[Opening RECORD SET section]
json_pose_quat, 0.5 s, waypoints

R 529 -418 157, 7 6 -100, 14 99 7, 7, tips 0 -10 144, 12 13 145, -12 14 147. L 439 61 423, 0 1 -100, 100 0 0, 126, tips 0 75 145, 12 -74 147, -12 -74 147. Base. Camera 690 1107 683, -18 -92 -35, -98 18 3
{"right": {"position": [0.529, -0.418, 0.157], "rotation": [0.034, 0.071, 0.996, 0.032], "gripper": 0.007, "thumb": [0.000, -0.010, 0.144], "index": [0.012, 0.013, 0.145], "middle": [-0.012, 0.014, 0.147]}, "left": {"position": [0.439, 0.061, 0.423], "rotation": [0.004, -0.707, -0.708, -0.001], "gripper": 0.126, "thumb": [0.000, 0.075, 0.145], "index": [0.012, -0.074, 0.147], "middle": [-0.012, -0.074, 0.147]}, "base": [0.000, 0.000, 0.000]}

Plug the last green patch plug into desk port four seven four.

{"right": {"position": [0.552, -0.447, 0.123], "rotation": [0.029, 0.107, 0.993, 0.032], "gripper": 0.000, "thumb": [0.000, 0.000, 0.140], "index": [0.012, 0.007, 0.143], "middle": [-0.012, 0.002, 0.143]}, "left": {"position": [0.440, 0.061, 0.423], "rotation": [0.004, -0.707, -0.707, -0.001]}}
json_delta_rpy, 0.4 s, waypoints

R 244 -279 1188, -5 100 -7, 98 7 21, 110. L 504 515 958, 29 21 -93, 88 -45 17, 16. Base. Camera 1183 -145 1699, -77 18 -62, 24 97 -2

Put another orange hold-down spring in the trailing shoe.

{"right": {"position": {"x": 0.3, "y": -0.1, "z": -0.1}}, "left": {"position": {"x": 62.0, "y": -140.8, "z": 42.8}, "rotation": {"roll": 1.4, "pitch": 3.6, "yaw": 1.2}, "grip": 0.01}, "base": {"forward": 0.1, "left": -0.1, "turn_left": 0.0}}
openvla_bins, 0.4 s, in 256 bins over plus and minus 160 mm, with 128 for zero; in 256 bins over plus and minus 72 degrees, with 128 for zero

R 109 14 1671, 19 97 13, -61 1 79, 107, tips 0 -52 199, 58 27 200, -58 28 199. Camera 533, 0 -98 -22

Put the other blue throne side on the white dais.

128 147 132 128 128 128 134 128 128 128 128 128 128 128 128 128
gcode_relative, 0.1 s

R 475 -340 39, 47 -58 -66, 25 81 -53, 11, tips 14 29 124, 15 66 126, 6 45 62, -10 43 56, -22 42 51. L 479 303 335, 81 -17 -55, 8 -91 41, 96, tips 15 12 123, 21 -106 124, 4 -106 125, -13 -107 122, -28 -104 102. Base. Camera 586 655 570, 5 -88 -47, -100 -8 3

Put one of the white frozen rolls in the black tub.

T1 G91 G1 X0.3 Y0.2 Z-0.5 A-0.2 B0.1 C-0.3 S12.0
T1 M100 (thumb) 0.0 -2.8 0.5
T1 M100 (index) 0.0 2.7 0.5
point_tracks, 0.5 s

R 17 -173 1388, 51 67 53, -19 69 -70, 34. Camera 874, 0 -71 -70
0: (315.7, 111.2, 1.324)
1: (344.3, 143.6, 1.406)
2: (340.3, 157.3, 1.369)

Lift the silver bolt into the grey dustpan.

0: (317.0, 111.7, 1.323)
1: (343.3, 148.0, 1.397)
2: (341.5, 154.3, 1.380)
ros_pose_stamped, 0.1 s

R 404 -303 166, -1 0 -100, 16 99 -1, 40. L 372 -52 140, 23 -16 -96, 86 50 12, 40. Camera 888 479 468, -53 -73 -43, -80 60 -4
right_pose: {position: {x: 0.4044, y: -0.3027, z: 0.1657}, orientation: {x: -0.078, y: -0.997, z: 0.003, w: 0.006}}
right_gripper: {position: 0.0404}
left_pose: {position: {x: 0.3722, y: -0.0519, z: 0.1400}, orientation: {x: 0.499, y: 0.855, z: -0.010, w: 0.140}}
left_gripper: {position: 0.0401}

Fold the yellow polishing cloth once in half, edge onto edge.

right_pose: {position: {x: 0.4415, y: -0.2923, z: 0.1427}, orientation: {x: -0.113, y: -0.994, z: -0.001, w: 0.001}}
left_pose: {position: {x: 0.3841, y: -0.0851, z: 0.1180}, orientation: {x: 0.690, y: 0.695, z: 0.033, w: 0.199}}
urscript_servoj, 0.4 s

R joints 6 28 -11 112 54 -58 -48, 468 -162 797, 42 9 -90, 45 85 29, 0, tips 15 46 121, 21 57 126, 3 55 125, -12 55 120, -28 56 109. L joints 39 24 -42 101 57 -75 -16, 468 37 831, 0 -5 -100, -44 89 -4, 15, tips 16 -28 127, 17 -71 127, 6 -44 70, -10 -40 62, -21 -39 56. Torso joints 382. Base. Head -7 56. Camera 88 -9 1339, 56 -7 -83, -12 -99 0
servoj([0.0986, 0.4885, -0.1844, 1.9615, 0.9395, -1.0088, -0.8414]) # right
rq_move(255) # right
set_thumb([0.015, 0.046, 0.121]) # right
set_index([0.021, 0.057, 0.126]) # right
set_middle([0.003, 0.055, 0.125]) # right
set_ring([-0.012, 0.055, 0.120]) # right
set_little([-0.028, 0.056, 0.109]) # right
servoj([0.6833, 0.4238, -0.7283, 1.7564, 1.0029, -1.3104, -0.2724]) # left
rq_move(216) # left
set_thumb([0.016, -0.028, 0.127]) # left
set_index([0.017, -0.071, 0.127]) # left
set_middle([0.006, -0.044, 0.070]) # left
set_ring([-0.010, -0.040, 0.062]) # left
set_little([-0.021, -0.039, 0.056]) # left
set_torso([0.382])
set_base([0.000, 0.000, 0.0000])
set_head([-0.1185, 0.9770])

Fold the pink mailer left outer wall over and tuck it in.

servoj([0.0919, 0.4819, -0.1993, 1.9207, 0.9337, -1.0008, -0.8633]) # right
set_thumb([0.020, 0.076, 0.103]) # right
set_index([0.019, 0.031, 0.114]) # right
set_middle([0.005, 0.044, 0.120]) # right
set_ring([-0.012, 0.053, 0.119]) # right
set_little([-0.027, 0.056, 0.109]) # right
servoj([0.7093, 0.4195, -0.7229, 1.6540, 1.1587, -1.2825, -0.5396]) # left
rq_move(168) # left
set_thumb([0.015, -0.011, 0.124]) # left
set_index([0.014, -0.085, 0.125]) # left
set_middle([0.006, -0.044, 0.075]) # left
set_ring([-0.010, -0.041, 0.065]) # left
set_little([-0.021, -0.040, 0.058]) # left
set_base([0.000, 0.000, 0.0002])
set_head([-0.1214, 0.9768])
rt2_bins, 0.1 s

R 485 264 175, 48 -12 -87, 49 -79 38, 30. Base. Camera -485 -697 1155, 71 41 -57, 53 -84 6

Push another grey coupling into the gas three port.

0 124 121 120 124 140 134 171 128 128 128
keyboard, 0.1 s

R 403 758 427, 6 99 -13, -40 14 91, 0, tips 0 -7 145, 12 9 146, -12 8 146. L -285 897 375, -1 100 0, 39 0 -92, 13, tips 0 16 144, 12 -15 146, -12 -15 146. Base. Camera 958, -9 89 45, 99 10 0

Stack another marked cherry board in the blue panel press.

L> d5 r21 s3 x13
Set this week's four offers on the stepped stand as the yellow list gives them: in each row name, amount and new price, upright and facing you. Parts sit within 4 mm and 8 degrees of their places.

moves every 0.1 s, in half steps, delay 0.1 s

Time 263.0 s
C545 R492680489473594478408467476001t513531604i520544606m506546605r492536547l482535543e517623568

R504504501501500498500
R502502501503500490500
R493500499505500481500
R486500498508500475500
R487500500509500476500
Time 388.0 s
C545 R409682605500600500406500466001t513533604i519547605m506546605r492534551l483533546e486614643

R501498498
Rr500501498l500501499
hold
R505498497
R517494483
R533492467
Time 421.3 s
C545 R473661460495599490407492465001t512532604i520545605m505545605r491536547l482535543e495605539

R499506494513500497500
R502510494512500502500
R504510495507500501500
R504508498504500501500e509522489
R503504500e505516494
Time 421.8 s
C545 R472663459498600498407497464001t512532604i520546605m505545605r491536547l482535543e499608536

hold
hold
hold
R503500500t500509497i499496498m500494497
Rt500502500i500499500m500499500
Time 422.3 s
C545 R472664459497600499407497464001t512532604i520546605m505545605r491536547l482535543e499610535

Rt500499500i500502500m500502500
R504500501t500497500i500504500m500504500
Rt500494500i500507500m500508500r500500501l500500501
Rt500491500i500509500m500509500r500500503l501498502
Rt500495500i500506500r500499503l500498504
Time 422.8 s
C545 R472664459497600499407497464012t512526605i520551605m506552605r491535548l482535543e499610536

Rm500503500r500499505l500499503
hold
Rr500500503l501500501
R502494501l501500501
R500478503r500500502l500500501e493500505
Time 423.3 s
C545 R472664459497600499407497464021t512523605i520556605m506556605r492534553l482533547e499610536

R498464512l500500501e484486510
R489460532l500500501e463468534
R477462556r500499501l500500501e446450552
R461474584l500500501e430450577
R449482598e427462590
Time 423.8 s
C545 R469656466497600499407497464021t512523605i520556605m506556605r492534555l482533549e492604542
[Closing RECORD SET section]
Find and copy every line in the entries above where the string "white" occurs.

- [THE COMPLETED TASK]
Put the other blue throne side on the white dais.
Put one of the white frozen rolls in the black tub.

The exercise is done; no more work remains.